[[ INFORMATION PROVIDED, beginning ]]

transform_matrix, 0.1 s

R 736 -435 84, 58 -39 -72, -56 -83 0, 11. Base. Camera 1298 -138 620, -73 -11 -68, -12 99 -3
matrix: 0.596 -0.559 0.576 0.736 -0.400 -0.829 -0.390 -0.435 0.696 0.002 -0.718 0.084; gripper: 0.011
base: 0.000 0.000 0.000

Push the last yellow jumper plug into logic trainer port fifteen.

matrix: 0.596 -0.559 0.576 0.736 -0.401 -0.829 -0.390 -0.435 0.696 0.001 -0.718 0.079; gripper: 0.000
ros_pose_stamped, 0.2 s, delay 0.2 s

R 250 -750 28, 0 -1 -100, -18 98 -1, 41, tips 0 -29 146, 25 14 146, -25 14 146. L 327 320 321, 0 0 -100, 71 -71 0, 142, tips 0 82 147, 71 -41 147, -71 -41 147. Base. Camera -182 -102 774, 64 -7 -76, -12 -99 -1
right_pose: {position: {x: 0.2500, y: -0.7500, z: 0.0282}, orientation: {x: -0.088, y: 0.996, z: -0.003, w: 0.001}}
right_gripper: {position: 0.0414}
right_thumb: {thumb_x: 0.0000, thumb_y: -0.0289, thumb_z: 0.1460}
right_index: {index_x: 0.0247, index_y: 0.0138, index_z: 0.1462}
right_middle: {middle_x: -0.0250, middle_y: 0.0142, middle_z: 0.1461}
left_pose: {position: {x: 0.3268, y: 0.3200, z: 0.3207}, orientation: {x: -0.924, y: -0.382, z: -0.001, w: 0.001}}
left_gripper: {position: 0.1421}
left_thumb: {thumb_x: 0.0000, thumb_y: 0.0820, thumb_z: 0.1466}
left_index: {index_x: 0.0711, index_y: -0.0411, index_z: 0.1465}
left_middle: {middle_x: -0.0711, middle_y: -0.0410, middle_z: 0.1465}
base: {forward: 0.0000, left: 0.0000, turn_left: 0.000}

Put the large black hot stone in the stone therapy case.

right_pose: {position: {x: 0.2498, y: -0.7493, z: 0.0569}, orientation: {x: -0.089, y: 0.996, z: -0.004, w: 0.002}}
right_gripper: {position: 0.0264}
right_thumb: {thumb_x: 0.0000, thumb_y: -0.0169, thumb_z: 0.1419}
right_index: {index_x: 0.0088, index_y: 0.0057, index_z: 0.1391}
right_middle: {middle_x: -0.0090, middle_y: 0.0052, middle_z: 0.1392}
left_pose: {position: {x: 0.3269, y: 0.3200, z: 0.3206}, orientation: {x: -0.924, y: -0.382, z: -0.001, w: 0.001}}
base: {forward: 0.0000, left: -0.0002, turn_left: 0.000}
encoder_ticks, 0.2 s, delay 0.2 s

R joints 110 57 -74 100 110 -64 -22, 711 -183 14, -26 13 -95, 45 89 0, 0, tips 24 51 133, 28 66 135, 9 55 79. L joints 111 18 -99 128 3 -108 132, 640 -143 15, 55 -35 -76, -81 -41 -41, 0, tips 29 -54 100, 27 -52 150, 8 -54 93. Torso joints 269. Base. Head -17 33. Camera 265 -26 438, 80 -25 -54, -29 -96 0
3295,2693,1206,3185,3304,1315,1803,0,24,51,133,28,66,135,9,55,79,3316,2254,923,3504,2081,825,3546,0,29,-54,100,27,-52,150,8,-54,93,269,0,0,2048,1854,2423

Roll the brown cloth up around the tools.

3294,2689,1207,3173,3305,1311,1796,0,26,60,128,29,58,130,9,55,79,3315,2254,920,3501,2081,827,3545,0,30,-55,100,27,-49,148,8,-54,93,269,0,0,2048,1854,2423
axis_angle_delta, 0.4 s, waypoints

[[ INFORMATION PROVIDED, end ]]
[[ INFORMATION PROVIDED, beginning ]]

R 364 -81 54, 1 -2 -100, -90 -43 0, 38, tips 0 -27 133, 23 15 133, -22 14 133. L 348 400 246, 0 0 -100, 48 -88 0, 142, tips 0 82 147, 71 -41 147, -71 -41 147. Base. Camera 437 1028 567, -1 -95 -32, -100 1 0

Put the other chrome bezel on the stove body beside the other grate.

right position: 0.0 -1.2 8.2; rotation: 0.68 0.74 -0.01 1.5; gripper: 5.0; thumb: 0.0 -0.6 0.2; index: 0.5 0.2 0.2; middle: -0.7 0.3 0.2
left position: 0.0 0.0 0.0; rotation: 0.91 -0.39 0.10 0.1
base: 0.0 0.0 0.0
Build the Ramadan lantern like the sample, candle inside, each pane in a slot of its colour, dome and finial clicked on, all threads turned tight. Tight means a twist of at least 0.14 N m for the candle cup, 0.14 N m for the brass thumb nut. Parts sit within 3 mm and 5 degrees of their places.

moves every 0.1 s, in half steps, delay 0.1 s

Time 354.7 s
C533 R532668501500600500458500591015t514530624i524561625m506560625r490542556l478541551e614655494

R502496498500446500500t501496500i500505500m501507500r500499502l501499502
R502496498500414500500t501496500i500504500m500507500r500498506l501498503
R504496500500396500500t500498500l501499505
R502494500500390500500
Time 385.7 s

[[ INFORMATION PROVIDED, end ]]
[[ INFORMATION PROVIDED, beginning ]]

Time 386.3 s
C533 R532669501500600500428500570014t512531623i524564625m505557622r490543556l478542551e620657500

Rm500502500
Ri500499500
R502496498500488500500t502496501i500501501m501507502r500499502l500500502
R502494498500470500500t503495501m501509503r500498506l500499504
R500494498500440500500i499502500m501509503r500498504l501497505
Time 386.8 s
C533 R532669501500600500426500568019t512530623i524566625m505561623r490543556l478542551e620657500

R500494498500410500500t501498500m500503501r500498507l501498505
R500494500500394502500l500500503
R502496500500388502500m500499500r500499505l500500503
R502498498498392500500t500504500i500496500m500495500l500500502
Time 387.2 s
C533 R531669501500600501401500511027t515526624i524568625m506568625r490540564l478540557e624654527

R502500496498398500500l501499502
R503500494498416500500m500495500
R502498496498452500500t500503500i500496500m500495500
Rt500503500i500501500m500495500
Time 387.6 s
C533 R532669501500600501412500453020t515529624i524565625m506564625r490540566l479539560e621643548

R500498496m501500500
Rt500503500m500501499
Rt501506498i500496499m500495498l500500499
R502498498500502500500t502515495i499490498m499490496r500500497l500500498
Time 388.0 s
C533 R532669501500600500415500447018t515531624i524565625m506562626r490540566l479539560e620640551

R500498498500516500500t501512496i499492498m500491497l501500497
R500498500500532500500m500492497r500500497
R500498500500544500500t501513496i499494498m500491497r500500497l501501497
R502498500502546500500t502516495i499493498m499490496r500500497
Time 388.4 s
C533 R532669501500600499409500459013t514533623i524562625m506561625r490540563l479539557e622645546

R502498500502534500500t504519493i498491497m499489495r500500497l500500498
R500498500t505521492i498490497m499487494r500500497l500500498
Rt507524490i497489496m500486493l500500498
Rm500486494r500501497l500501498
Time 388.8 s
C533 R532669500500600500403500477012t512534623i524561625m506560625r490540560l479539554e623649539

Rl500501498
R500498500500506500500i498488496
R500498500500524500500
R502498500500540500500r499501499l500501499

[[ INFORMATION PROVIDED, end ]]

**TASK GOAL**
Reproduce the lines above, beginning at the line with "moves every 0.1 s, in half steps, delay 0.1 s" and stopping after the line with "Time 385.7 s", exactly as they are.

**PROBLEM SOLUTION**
moves every 0.1 s, in half steps, delay 0.1 s

Time 354.7 s
C533 R532668501500600500458500591015t514530624i524561625m506560625r490542556l478541551e614655494

R502496498500446500500t501496500i500505500m501507500r500499502l501499502
R502496498500414500500t501496500i500504500m500507500r500498506l501498503
R504496500500396500500t500498500l501499505
R502494500500390500500
Time 385.7 s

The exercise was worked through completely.